In Vitro Reconstruction of Axonal Heat Sensing with a Photothermal Nerve‐on‐a‐Chip

Thermal perception begins at the axon, yet traditional methods have struggled to isolate the rapid, sub‑second dynamics of heat‑induced firing. Conventional heating approaches—such as bulk temperature ramps or infrared lamps—lack spatial precision and often introduce mechanical artifacts, obscuring the intrinsic behavior of temperature‑sensitive ion channels. By integrating graphene photothermal elements directly into microfluidic axon‑guiding channels, the new nerve‑on‑a‑chip delivers pinpoint heating with microsecond control, eliminating confounding variables and opening a window onto the earliest events of peripheral thermosensation.

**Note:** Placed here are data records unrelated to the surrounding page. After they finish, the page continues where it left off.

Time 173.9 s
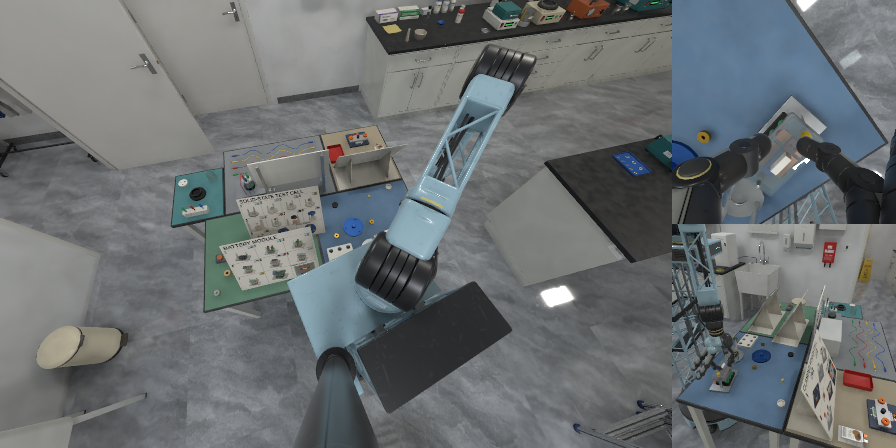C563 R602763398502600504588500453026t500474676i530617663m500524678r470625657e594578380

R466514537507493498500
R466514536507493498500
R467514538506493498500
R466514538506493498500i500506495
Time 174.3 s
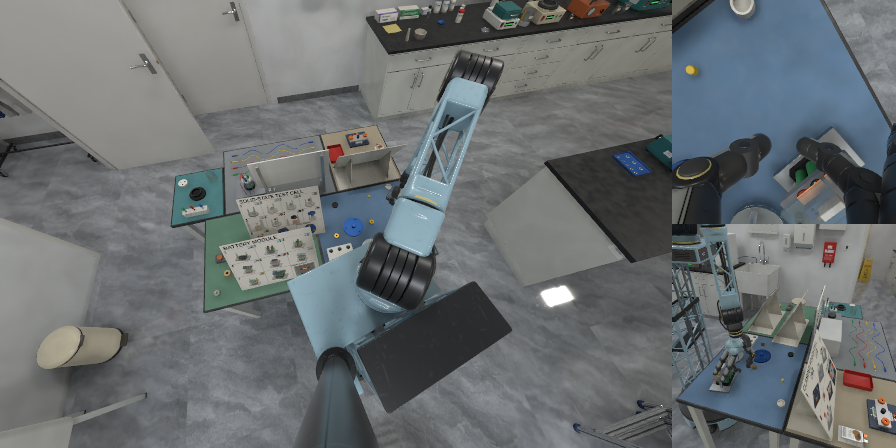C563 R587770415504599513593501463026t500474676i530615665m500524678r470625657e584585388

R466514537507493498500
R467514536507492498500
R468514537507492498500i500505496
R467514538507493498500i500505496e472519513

The platform’s dual‑function architecture merges localized photothermal stimulation with high‑density microelectrode arrays, enabling simultaneous electrical readout of action potentials. In rat dorsal root ganglion cultures, researchers observed immediate spike bursts followed by rapid desensitization, a hallmark of thermoreceptor activation. Human iPSC‑derived sensory neurons, by contrast, displayed a delayed onset of firing, highlighting species‑specific or maturation‑related differences in heat response. These findings demonstrate the system’s capacity to resolve distinct temporal signatures across cell types, providing a quantitative benchmark for future studies of ion channel pharmacology and axonal pathophysiology.

Beyond basic science, the chip offers a versatile platform for drug discovery and disease modeling. Its scalability allows parallel testing of candidate compounds that modulate temperature‑gated channels implicated in chronic pain, neuropathy, and neurodegenerative conditions. By reproducing peripheral nerve environments in a controlled, high‑throughput format, the technology can accelerate screening pipelines and reduce reliance on animal models. As the field moves toward precision neuro‑therapeutics, tools that faithfully capture axonal heat coding will be essential for translating molecular insights into clinical interventions.